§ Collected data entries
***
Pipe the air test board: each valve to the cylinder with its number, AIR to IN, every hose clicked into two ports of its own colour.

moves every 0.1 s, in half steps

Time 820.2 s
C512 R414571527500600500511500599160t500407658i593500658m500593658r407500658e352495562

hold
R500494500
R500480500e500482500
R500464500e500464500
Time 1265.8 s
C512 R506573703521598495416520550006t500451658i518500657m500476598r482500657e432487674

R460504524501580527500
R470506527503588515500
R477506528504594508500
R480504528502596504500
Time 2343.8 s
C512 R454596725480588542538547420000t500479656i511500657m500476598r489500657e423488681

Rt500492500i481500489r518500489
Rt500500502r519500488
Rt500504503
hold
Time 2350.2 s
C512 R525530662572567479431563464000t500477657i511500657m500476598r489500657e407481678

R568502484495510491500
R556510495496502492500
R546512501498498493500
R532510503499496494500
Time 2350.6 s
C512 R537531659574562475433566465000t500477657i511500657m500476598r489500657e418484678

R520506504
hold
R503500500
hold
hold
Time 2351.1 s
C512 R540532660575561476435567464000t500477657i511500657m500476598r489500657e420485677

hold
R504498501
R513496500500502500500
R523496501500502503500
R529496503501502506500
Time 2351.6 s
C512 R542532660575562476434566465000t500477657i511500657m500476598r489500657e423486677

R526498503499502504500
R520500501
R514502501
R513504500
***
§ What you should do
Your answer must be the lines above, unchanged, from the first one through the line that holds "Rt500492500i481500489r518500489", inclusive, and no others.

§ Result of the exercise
Pipe the air test board: each valve to the cylinder with its number, AIR to IN, every hose clicked into two ports of its own colour.

moves every 0.1 s, in half steps

Time 820.2 s
C512 R414571527500600500511500599160t500407658i593500658m500593658r407500658e352495562

hold
R500494500
R500480500e500482500
R500464500e500464500
Time 1265.8 s
C512 R506573703521598495416520550006t500451658i518500657m500476598r482500657e432487674

R460504524501580527500
R470506527503588515500
R477506528504594508500
R480504528502596504500
Time 2343.8 s
C512 R454596725480588542538547420000t500479656i511500657m500476598r489500657e423488681

Rt500492500i481500489r518500489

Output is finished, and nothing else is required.